On the other hand, for the dispensationalist mercy ministry to those outside the church could be a legitimate expression of God's love to others, as well a tool to open the door for a hearing of the gospel. But in isolation those deeds have nothing to do with kingdom advancement. For those who see the kingdom as entirely future, kingdom work is made up solely of the verbal proclamation of the gospel. This view of kingdom work is not unique to dispensationalists, but is shared by amillenialists who see mercy ministry as an individual mandate (such as Horton), and also those who are skeptical about the church's attempts to right social wrongs in the culture. For example, Mark Galli (an editor over at CT) writes, "The goal of transforming our city, our culture, or our world can lead to little good." He asks, what do "the crusades, the Inquisition, murderously Reformed Geneva, and the Salem witch trials all have in common? They were motivated by a desire to transform the culture, if not the world, into a Kingdom of God."

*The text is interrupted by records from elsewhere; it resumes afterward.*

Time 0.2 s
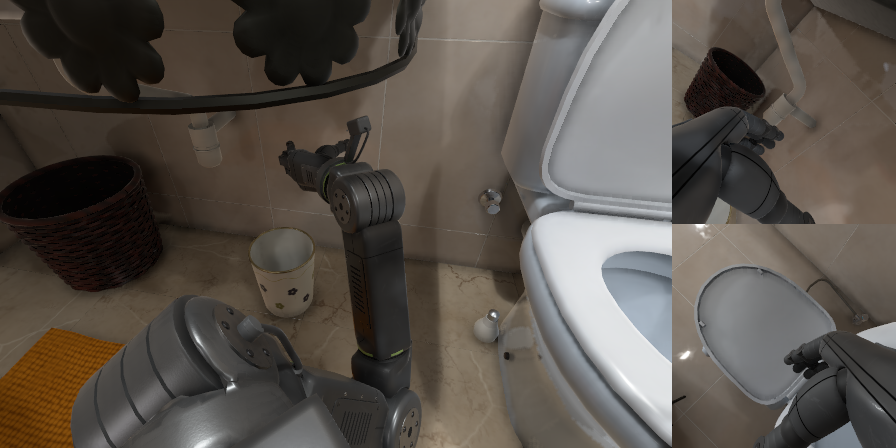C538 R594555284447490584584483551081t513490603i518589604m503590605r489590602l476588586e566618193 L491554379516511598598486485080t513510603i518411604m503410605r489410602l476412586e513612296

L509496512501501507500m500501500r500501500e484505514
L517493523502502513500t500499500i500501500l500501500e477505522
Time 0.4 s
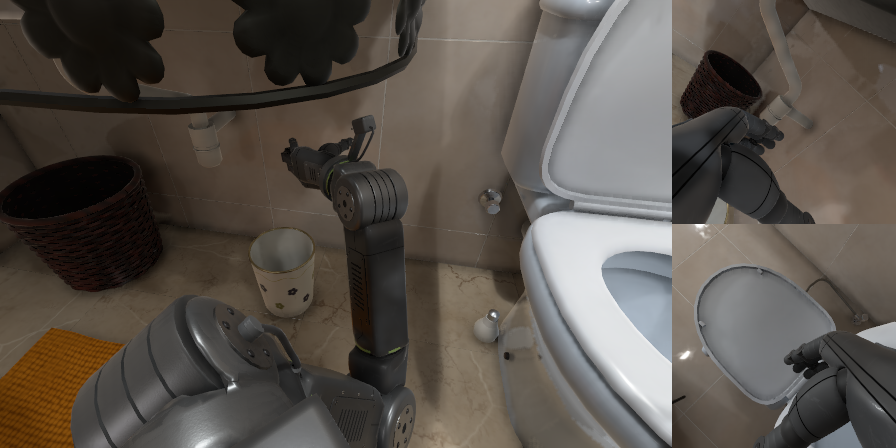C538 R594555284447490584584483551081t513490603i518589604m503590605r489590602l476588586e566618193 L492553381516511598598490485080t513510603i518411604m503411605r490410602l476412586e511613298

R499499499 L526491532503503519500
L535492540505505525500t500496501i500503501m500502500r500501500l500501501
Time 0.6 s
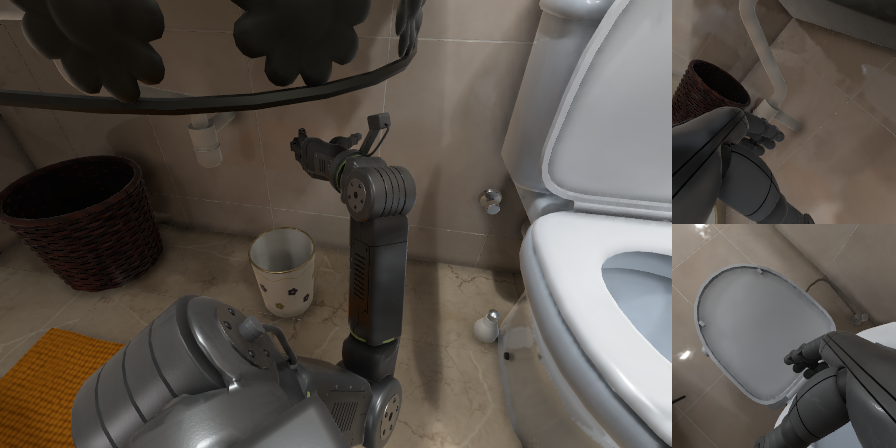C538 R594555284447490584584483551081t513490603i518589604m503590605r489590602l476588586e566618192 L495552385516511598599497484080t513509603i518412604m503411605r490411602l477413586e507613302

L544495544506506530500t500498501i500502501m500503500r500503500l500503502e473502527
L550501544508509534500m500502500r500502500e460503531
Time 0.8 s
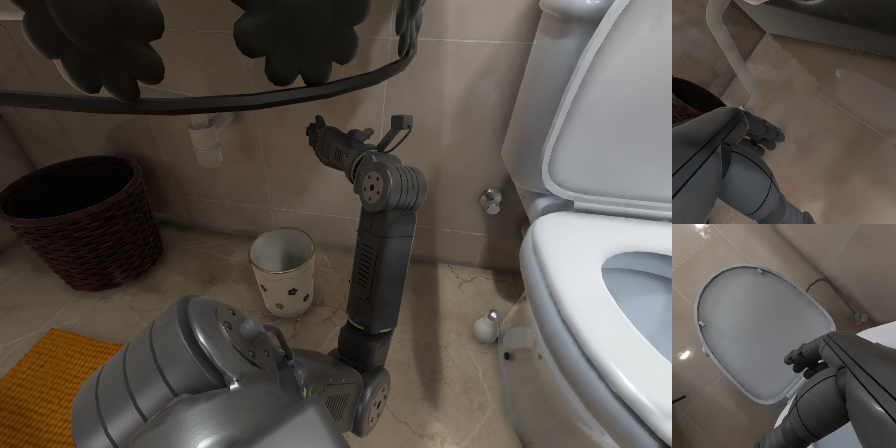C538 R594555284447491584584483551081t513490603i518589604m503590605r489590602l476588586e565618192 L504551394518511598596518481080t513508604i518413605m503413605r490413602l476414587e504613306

While it certainly goes too far to compare churches that think their goal is cultural transformation with the Salem witch trials, Galli does make a good point. God's kingdom is established by Jesus Christ when he returns to earth. One of its distinguishing features is that it is brought about by God, not by people. The kingdom is advanced through conversion (another work of God) only in the sense that more citizens are added to it. But it is not the church's job to bring about kingdom-like conditions. To call your ministry incarnational cheapens the incarnation of Jesus, and to call your mercy ministry kingdom work shows a radical underestimation of the true nature of the kingdom.